Use knowledge of these -- which you get by slicing and dicing your
logs -- to craft alarms that go off when unusual things happen.
Refine the alarms to adjust for FPs, and definitely for FNs.

(e) You can (and should) also do things like blocking *all* traffic
to and from the networks on the Spamhaus DROP list.  (Why?  Because
all possible outcomes of permitting that traffic are bad for you.)

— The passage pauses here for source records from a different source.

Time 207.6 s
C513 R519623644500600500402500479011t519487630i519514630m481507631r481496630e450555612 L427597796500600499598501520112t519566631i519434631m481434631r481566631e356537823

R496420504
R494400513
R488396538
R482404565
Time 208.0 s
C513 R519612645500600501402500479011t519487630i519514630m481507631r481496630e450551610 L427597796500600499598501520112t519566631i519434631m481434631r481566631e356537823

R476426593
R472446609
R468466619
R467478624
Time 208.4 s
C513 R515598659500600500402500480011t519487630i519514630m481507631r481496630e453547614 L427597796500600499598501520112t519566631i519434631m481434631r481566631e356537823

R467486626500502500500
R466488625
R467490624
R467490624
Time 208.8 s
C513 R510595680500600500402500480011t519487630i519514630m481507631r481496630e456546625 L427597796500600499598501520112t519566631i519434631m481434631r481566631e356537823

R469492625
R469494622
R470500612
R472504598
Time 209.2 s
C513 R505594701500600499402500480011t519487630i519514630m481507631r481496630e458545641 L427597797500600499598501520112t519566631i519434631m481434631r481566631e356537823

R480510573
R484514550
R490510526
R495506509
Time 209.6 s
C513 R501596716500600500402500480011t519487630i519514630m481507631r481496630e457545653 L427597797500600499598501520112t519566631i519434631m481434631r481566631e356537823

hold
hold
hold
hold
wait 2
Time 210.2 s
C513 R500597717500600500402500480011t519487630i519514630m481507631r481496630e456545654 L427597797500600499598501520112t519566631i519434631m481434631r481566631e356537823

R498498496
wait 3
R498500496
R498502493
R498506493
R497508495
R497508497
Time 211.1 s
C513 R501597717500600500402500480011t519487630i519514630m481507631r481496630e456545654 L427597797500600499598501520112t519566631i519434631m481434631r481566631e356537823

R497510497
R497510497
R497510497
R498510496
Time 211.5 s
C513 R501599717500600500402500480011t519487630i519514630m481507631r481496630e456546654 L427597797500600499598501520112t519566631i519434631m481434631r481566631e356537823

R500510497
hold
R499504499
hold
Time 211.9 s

(f) Revisit this periodically to see if any improvements can be
made.  Every incremental step correspondingly decreases the probability
that you'll originate abuse/attacks, and in judicious combination
they can frustrate all but the most clueful, determined,
well-resourced adversaries.


Does all of this stop abuse?  No.  But it does four things: first,
it limits the damage you can do.  You're still going to have a Bad Day
if your mailhost starts spamming, but if it only sends 2% of what it
*could* have sent, you will avoid a much worse day.  Second, it gives
you a fighting chance of detecting the problem.  Yes, other people
might eventually tell you about it, and that's great, but it would
be much better if you caught it first.

Third, it makes your operation a harder target.  Especially if
you repeat this approach across every server, every service, every
port, every protocol.  This discourages future attackers/abusers,
because they have their pick of much softer targets.  This in turn
reduces your future workload.  Think of it as being the opposite
of an abuse magnet.

Fourth, as you've probably guessed, it also hardens you against
*inbound* attacks.  So even if you completely lack the resolve
to defend the Internet from your operation, you should care about this
anyway because it's in your self-interest.